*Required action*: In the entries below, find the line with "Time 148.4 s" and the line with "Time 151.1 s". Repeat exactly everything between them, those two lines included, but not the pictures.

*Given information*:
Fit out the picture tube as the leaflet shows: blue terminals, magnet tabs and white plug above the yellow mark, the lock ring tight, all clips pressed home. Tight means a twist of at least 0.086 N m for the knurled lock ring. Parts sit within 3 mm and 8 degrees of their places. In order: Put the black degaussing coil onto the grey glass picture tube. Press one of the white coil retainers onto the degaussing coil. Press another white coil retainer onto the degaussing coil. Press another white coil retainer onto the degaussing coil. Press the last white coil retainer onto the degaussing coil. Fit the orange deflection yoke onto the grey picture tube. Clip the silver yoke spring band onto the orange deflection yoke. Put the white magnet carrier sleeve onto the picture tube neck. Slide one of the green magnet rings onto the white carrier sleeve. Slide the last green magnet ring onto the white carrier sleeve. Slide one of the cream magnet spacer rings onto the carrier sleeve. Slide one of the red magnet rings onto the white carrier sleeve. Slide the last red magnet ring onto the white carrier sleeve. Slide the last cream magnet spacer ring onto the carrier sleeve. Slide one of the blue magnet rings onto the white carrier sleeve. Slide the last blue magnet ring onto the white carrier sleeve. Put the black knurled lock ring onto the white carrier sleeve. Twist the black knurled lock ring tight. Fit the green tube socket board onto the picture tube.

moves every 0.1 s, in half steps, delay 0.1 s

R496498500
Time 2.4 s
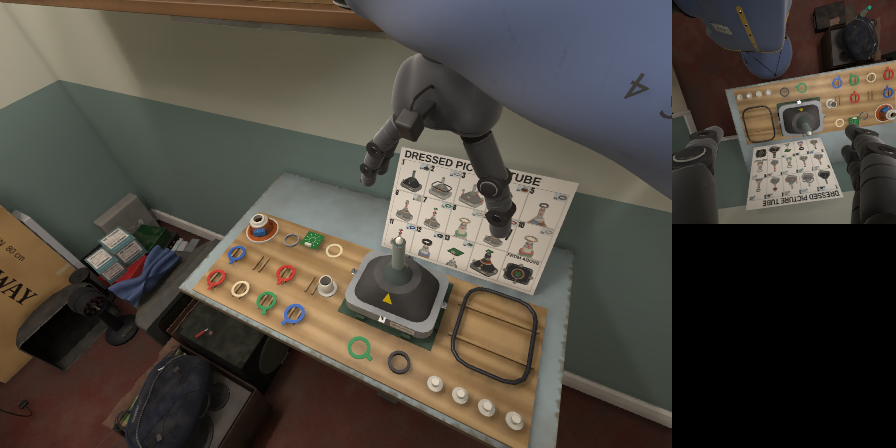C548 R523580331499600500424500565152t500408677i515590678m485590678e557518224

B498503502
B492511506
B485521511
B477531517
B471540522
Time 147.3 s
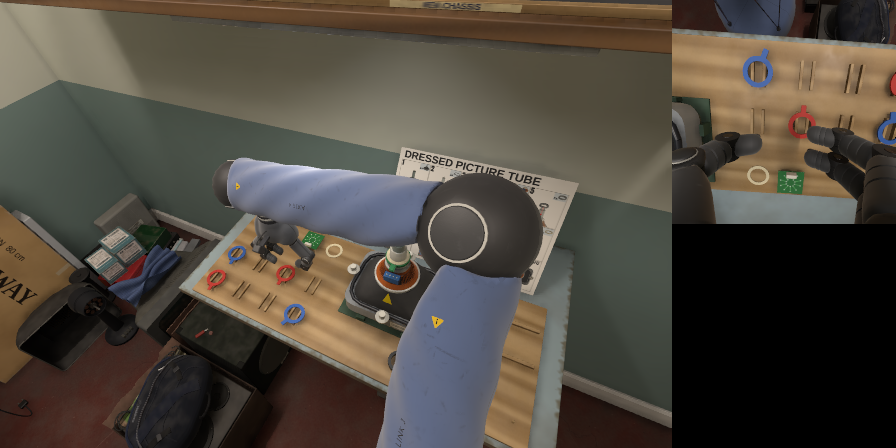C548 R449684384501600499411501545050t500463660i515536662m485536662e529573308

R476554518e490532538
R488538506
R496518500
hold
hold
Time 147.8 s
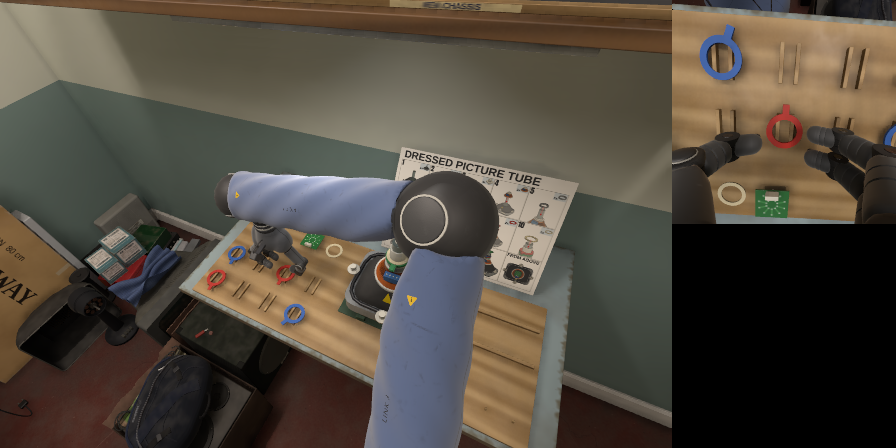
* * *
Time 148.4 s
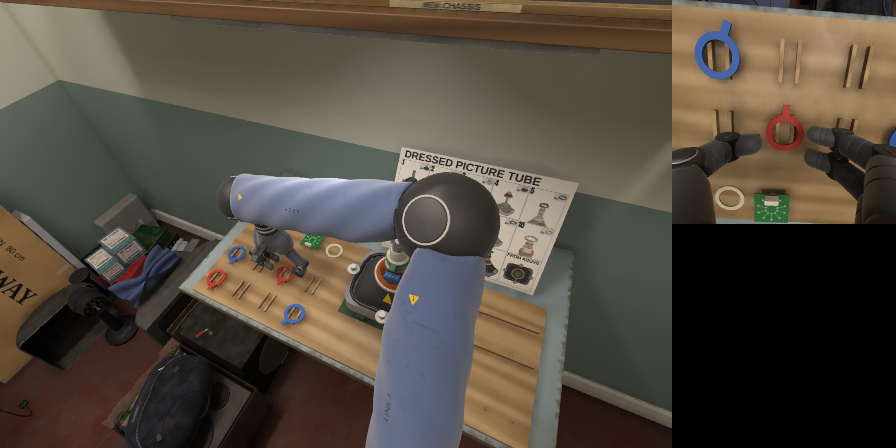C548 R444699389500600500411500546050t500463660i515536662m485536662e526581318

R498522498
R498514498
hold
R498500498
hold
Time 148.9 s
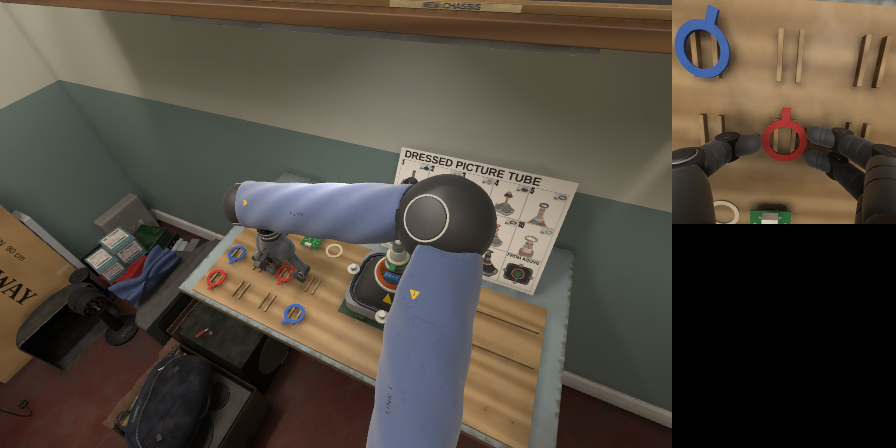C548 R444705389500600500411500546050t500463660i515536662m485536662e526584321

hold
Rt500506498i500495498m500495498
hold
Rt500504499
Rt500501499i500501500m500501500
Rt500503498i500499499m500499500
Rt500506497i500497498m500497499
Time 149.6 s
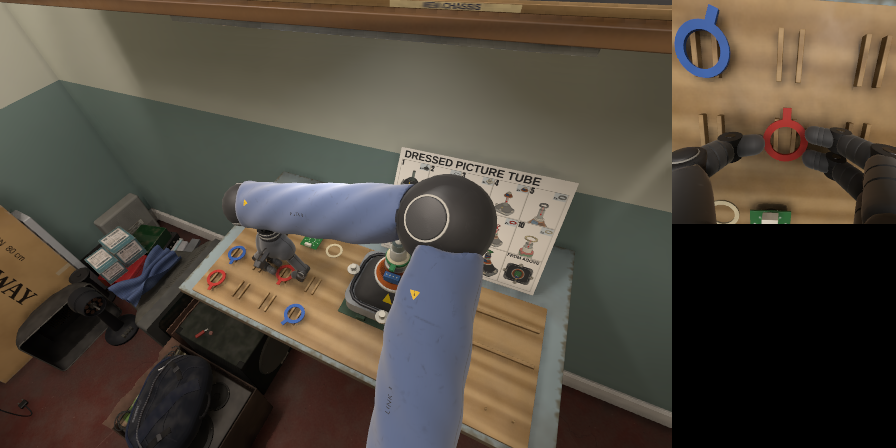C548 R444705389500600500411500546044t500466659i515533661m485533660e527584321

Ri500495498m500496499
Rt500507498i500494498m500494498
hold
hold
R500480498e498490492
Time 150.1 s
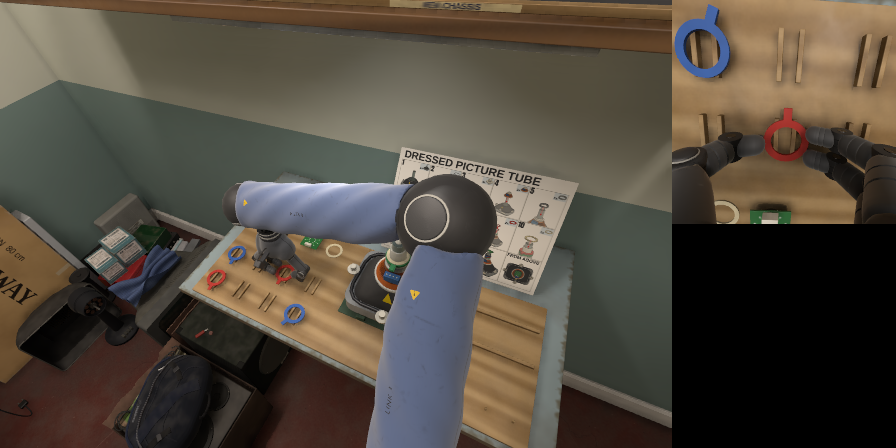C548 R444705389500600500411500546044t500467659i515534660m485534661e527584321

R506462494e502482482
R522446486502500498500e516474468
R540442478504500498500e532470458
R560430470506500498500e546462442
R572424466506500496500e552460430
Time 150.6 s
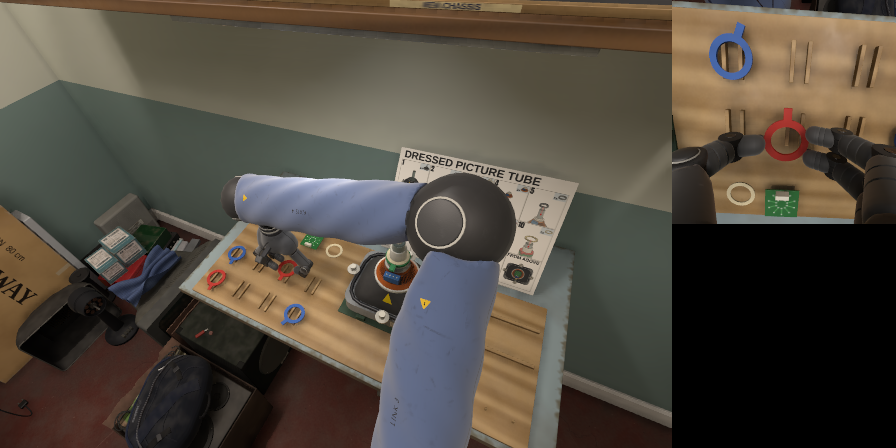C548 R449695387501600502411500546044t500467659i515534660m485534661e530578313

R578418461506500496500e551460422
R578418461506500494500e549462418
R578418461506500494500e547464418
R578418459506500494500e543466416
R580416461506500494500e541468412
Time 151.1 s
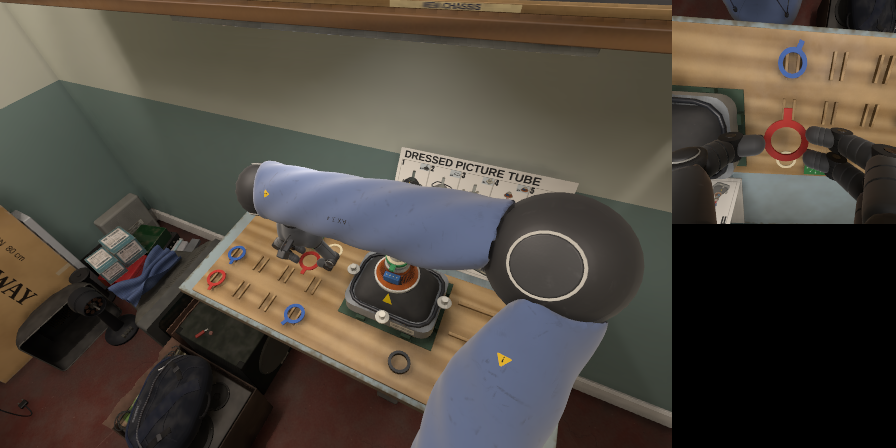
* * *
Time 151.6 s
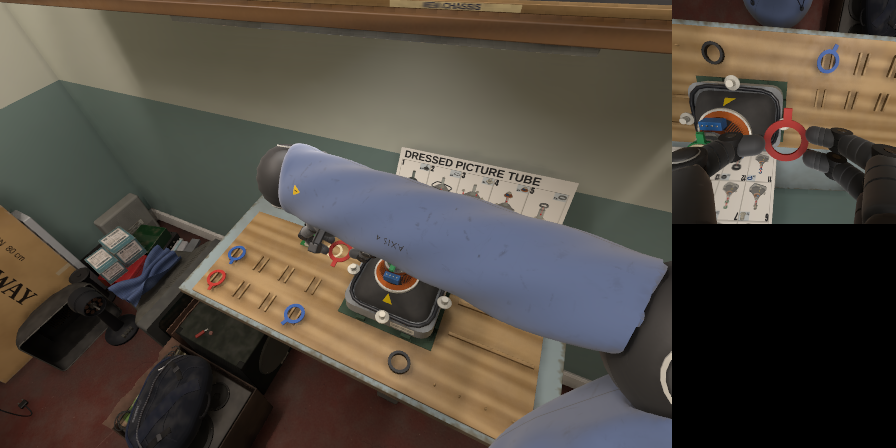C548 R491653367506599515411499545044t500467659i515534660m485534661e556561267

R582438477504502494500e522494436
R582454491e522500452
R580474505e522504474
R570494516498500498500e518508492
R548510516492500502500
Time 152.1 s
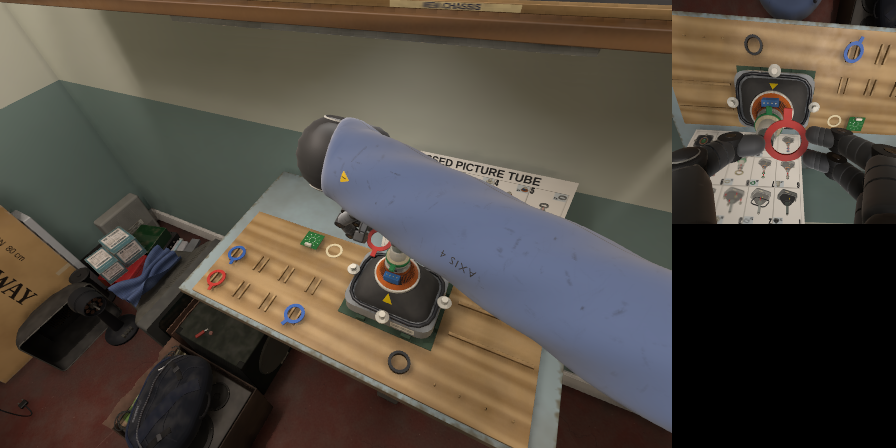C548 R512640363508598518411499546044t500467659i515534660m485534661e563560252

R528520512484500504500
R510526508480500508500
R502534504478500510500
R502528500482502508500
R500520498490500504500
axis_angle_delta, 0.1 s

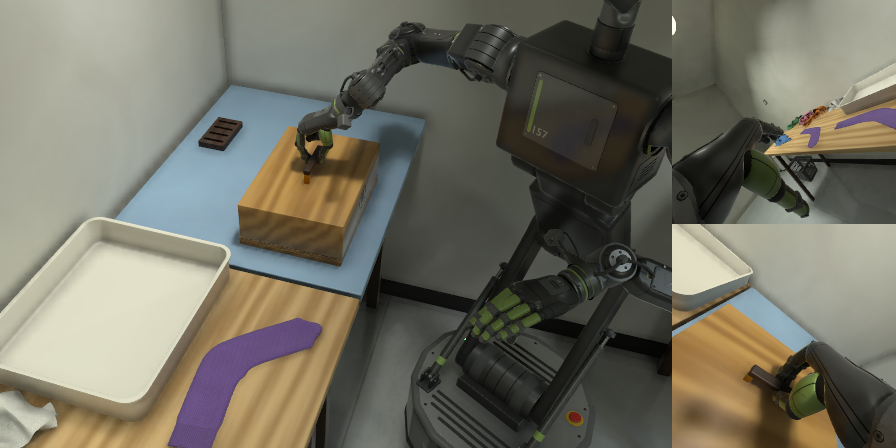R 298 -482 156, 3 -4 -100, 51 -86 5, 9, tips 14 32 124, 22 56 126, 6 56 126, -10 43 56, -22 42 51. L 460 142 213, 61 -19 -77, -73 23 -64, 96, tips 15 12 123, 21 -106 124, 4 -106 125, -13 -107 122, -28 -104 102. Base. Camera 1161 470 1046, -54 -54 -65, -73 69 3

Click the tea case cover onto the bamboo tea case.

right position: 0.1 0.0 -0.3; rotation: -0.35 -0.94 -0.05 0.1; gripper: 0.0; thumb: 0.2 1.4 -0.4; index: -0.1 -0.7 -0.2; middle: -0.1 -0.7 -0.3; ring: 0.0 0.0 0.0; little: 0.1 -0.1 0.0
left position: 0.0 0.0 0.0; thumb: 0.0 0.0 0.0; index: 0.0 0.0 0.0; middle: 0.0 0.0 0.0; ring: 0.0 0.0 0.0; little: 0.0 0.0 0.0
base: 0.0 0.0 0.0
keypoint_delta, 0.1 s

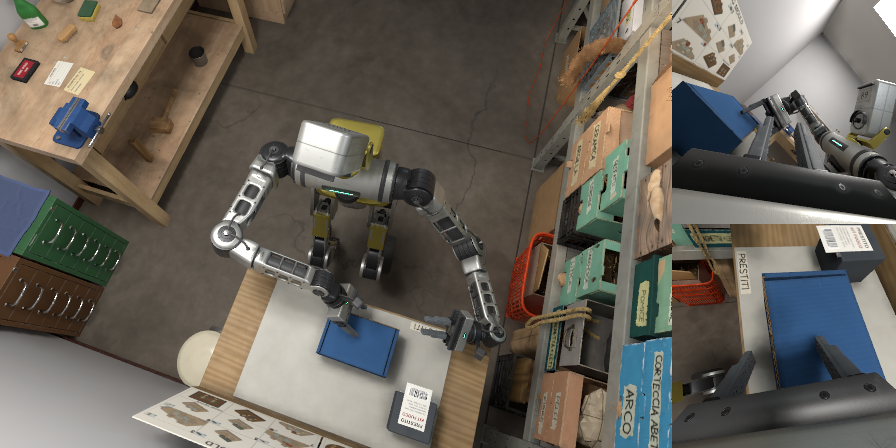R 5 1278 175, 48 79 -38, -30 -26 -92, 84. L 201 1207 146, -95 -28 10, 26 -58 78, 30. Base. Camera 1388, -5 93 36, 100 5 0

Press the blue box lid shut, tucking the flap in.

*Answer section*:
Time 148.4 s
C548 R444699389500600500411500546050t500463660i515536662m485536662e526581318

R498522498
R498514498
hold
R498500498
hold
Time 148.9 s
C548 R444705389500600500411500546050t500463660i515536662m485536662e526584321

hold
Rt500506498i500495498m500495498
hold
Rt500504499
Rt500501499i500501500m500501500
Rt500503498i500499499m500499500
Rt500506497i500497498m500497499
Time 149.6 s
C548 R444705389500600500411500546044t500466659i515533661m485533660e527584321

Ri500495498m500496499
Rt500507498i500494498m500494498
hold
hold
R500480498e498490492
Time 150.1 s
C548 R444705389500600500411500546044t500467659i515534660m485534661e527584321

R506462494e502482482
R522446486502500498500e516474468
R540442478504500498500e532470458
R560430470506500498500e546462442
R572424466506500496500e552460430
Time 150.6 s
C548 R449695387501600502411500546044t500467659i515534660m485534661e530578313

R578418461506500496500e551460422
R578418461506500494500e549462418
R578418461506500494500e547464418
R578418459506500494500e543466416
R580416461506500494500e541468412
Time 151.1 s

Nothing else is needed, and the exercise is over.